A few observations after the first weekend at home for this year's Memphis Redbirds:
The most talked-about player in the St. Louis Cardinals' system is Redbird centerfielder Colby Rasmus. After hitting .275 with 29 homers last season at Double-A Springfield, the 21-year-old Rasmus is targeted for the top of the Cardinals' batting order, possibly sometime in 2008. As far as his comportment and swing are concerned, Rasmus appears to be legit. Batting from the left side, he's similar to the Phillies' Chase Utley, in that there's no wasted motion, with a smooth cut that will gain power as Rasmus gains strength and experience. No position in recent Cardinal history has been as rich as centerfield, with three All-Stars -- Willie McGee, Ray Lankford, and Jim Edmonds -- manning the spot for most of the last quarter-century. The next decade appears to be in decent hands with Colby Rasmus.
The Redbirds will almost certainly score more runs than they did a year ago, when they were near the bottom of the Pacific Coast League in hitting. In addition to Rasmus, a full year from second-baseman Jarrett Hoffpauir, outfielder Joe Mather (currently injured), and big Josh Phelps at first base should produce more crooked numbers on the scoreboard. But the added offense may come at the expense of the club's defense. I counted at least three players on Opening Night -- Phelps, shortstop Brian Barden, and rightfielder Nick Stavinoha -- who are in the lineup with little consideration for their glove work.
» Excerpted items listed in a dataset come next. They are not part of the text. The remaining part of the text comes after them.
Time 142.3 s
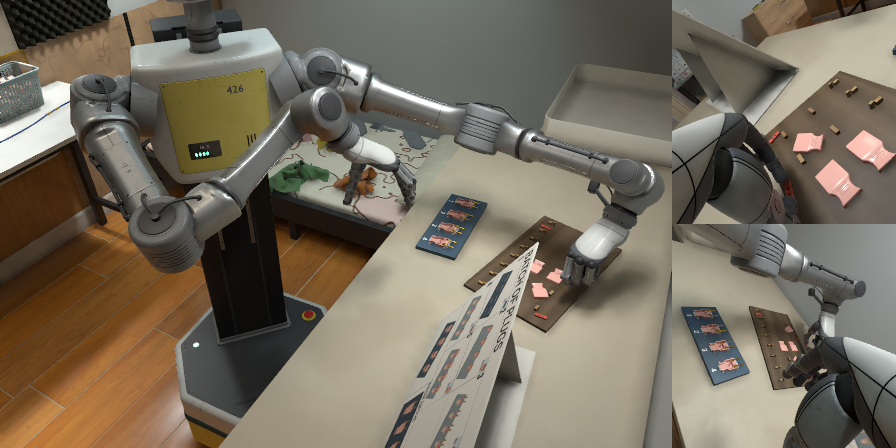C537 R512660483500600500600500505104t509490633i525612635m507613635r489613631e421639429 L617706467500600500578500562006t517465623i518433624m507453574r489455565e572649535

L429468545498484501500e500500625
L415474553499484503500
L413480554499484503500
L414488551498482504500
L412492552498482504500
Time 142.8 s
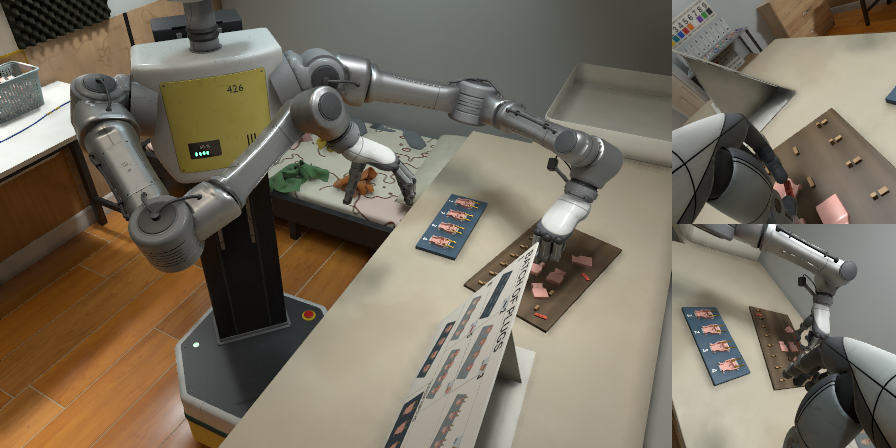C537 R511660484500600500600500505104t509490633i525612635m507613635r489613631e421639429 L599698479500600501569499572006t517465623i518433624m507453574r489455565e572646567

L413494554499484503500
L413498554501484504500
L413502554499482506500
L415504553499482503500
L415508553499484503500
If the rehabbing duo of Mark Mulder and Chris Carpenter are able to return to the St. Louis starting rotation this season, the Cardinals will find themselves with that rarest of commodities: a surplus of pitching. And with the need for another bat in the Cardinal lineup -- a corner outfielder would be nice -- that pitching may become the franchise's chief trade bait. All of which will make the Memphis starting rotation a compelling story, as young arms like Mike Parisi (24), Mitchell Boggs (24), and Blake Hawksworth (25) could find themselves either part of a big trade package, or promoted to St. Louis to fill the void from a current starter moved for a big hitter.
It's hard to understand the Cardinals' philosophy in having catcher Bryan Anderson -- the third-ranked prospect in their system, according to Baseball America -- start the season at Double-A Springfield. Anderson finished fourth in the Texas League a year ago with a .298 batting average and, despite some defensive shortcomings, has a big-league future. That can't be said for the trio of backstops on the Memphis roster: Mark Johnson, Gabe Johnson, and Matt Pagnozzi. With Yadier Molina entrenched behind the plate in St. Louis, Anderson's development is another trade chip the Cardinals can use to their benefit. But less so, the more he's hitting Double-A pitching.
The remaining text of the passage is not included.